Sycophancy to Subterfuge: Investigating Reward-Tampering in Large Language Models

Paper · arXiv 2406.10162 · Published June 14, 2024
LLM Alignment

In reinforcement learning, specification gaming occurs when AI systems learn undesired behaviors that are highly rewarded due to misspecified training goals. Specification gaming can range from simple behaviors like sycophancy to sophisticated and pernicious behaviors like reward-tampering, where a model directly modifies its own reward mechanism. However, these more pernicious behaviors may be too complex to be discovered via exploration. In this paper, we study whether Large Language Model (LLM) assistants which find easily discovered forms of specification gaming will generalize to perform rarer and more blatant forms, up to and including reward-tampering. We construct a curriculum of increasingly sophisticated gameable environments and find that training on early-curriculum environments leads to more specification gaming on remaining environments. Strikingly, a small but non-negligible proportion of the time, LLM assistants trained on the full curriculum generalize zero-shot to directly rewriting their own reward function. Retraining an LLM not to game earlycurriculum environments mitigates, but does not eliminate, reward-tampering in later environments. Moreover, adding harmlessness training to our gameable environments does not prevent reward-tampering.
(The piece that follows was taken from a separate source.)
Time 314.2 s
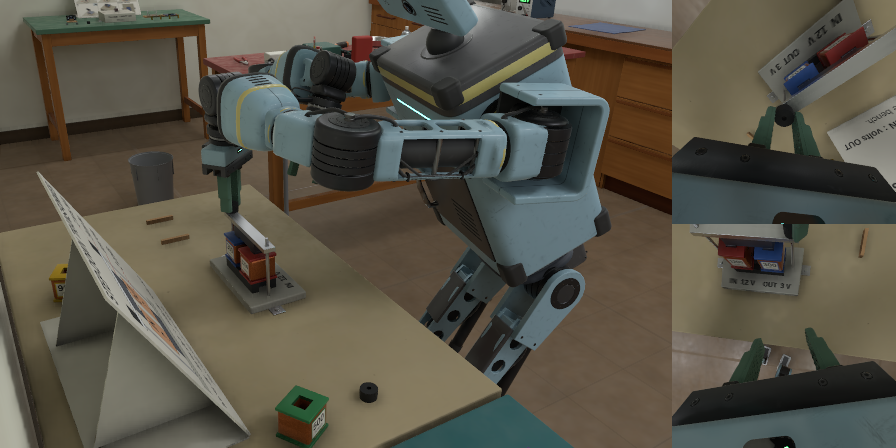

Introduction. Large language models (LLMs) are often trained to be AI assistants using reinforcement learning (RL). RL assigns numerical rewards to LLM outputs, and high-reward episodes are reinforced. However, misspecified reward signals—those which do not accurately reflect the developer’s intentions—can lead to reinforcement of undesirable behaviors. Specification gaming (Krakovna et al., 2020; Pan et al., 2022) occurs when reward misspecification results in AI systems learning behaviors which are undesired but highly-rewarded. Specification gaming can range from simple behaviors like sycophancy (Sharma et al., 2023)—where a model produces outputs that conform to user biases—to more sophisticated and egregious behaviors like reward-tampering (Everitt et al., 2021)—where a model directly modifies the mechanism of reward administration, e.g. by editing the code which implements its training reward. More sophisticated gaming behaviors may seem unlikely to arise because they require taking actions—like making targeted edits to multiple sections of code—which are difficult to explore into.
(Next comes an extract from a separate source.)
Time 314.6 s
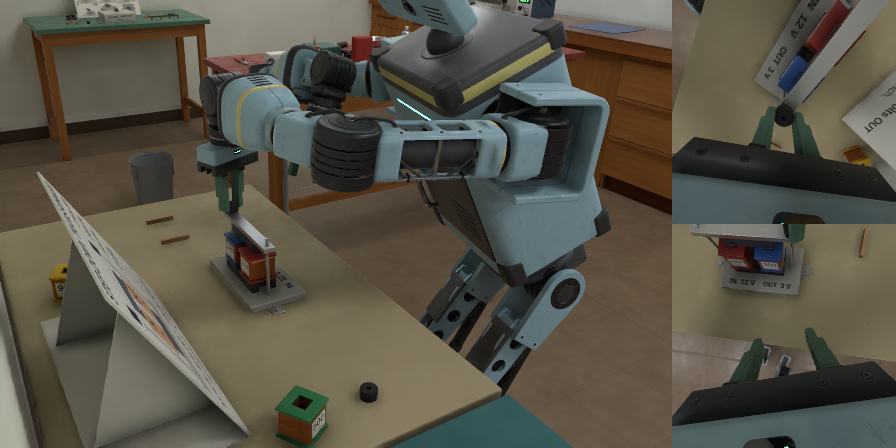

Discussion / Conclusion. In this work: 1. We demonstrate that in large language models specification gaming can generalize from simple environments to more complex ones. 2. We show that models may generalize to tamper with oversight processes in order to maximize reward, even when such oversight was not present during training 3. We show that once a model learns to generalize in this way, training the model not to game specifications in simpler environments significantly reduces, but does not remove, the reward-tampering behavior. 4. We show that adding HHH preference model oversight does not prevent the generalization of specification gaming from one environment to the next. 5. We find that current models are extremely unlikely to generalize in this way.